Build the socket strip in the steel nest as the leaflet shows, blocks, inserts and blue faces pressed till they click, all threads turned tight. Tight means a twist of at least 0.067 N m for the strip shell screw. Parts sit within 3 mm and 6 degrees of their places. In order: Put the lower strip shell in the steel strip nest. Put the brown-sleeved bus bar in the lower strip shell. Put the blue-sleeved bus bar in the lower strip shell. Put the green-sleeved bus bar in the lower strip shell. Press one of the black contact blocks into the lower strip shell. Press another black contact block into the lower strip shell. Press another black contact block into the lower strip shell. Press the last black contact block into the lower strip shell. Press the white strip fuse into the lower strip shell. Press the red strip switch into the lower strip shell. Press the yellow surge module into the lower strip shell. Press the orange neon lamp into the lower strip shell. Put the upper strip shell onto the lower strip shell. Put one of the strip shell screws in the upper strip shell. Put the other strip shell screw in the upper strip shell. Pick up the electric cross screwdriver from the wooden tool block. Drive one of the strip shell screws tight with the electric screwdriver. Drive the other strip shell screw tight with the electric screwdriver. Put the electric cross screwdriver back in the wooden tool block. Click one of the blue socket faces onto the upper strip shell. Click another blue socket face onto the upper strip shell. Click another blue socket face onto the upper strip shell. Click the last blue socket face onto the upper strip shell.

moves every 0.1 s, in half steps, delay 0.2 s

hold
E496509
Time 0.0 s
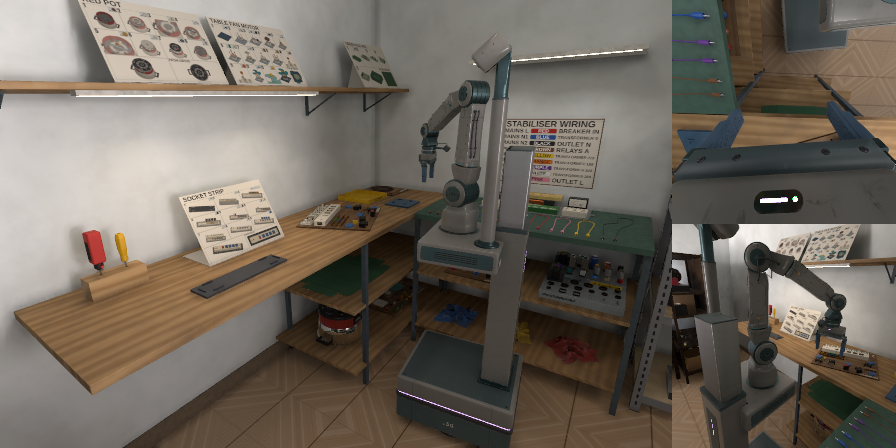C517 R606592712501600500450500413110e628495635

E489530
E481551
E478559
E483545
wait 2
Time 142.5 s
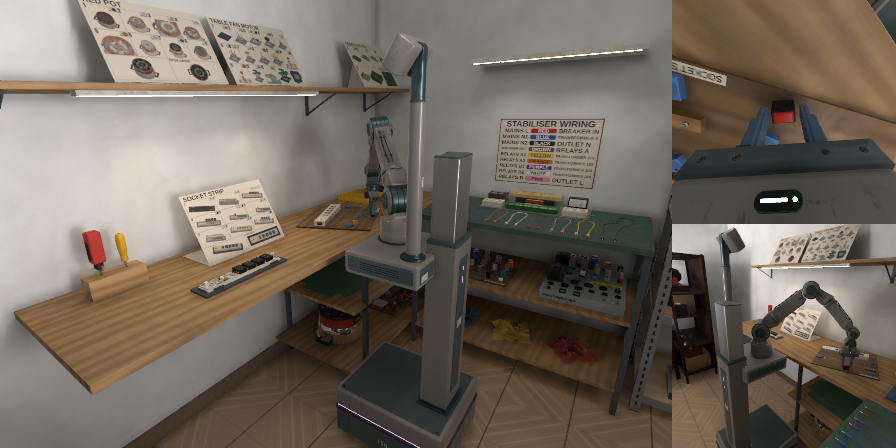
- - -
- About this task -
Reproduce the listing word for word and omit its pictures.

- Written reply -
Build the socket strip in the steel nest as the leaflet shows, blocks, inserts and blue faces pressed till they click, all threads turned tight. Tight means a twist of at least 0.067 N m for the strip shell screw. Parts sit within 3 mm and 6 degrees of their places. In order: Put the lower strip shell in the steel strip nest. Put the brown-sleeved bus bar in the lower strip shell. Put the blue-sleeved bus bar in the lower strip shell. Put the green-sleeved bus bar in the lower strip shell. Press one of the black contact blocks into the lower strip shell. Press another black contact block into the lower strip shell. Press another black contact block into the lower strip shell. Press the last black contact block into the lower strip shell. Press the white strip fuse into the lower strip shell. Press the red strip switch into the lower strip shell. Press the yellow surge module into the lower strip shell. Press the orange neon lamp into the lower strip shell. Put the upper strip shell onto the lower strip shell. Put one of the strip shell screws in the upper strip shell. Put the other strip shell screw in the upper strip shell. Pick up the electric cross screwdriver from the wooden tool block. Drive one of the strip shell screws tight with the electric screwdriver. Drive the other strip shell screw tight with the electric screwdriver. Put the electric cross screwdriver back in the wooden tool block. Click one of the blue socket faces onto the upper strip shell. Click another blue socket face onto the upper strip shell. Click another blue socket face onto the upper strip shell. Click the last blue socket face onto the upper strip shell.

moves every 0.1 s, in half steps, delay 0.2 s

hold
E496509
Time 0.0 s
C517 R606592712501600500450500413110e628495635

E489530
E481551
E478559
E483545
wait 2
Time 142.5 s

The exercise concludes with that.